Rvest XPath problem

pawel95 · March 31, 2019, 8:55pm

Hello Everyone,

I have a problem with rvest. I am trying to scrap a dropdown list based on previous choise from other dropdown list. Here is the problem:

from this webpage -> Volkswagen - Samochody Osobowe - Otomoto.pl"

I want to extract all the car models that belongs to volkswagen for example using html_nodes() and XPath

//[@id="param571"]/option <- XPath for car brands (BMW, Audi, Volkswagen etc.)
//[@id="param573"]/option <- XPath for car models ( only Volkswagen models etc.)

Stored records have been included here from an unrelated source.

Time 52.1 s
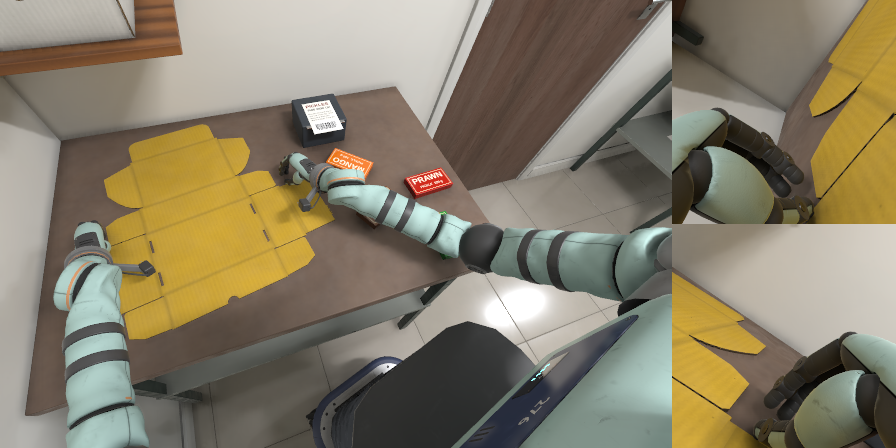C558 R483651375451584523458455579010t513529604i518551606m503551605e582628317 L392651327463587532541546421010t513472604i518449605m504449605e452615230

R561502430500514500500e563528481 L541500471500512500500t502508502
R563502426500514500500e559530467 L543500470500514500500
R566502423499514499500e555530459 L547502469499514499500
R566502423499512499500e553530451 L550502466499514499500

For the brands works perfect but with models it doesn't at all resoults:

character(0)

Code I used:

brand <- read_html("https://www.otomoto.pl/osobowe/volkswagen/")
modelsv2 <- html_nodes(brand, xpath = '//*[@id="param573"]/option') %>%
  html_text()

modelsv2

Much apprecieted for any help I am fighting with this over a week! Thanks

cderv · April 1, 2019, 9:14pm

Currently the XPATH is not correct. You could use SelectorGadget to help you find the correct XPATH. See the rvest vignette
https://cran.r-project.org/web/packages/rvest/vignettes/selectorgadget.html

pawel95 · April 1, 2019, 10:17pm

Hey thanks for the response I have used it and new path looks like this:

//*[(@id = "select2-param573-container")]

but the result didn't change:

character(0)

cderv · April 2, 2019, 5:50am

It seems this website cannot be scraped with rvest because what you want to get is not in the html page but created dynamically by Javascript.

You can check with

library(magrittr)
readLines(url("https://www.otomoto.pl/osobowe/volkswagen/")) %>% 
  stringr::str_detect("select2-param573-container") %>% 
  any()
#> [1] FALSE

^{Created on 2019-04-02 by the reprex package (v0.2.1.9000)}

or by downloading the html file

download.file("https://www.otomoto.pl/osobowe/volkswagen/", destfile = {a <- tempfile()})
file.edit(a)

You need to use other tools like RSelenium or phantomJS.

system · April 23, 2019, 5:50am

This topic was automatically closed 21 days after the last reply. New replies are no longer allowed.

If you have a query related to it or one of the replies, start a new topic and refer back with a link.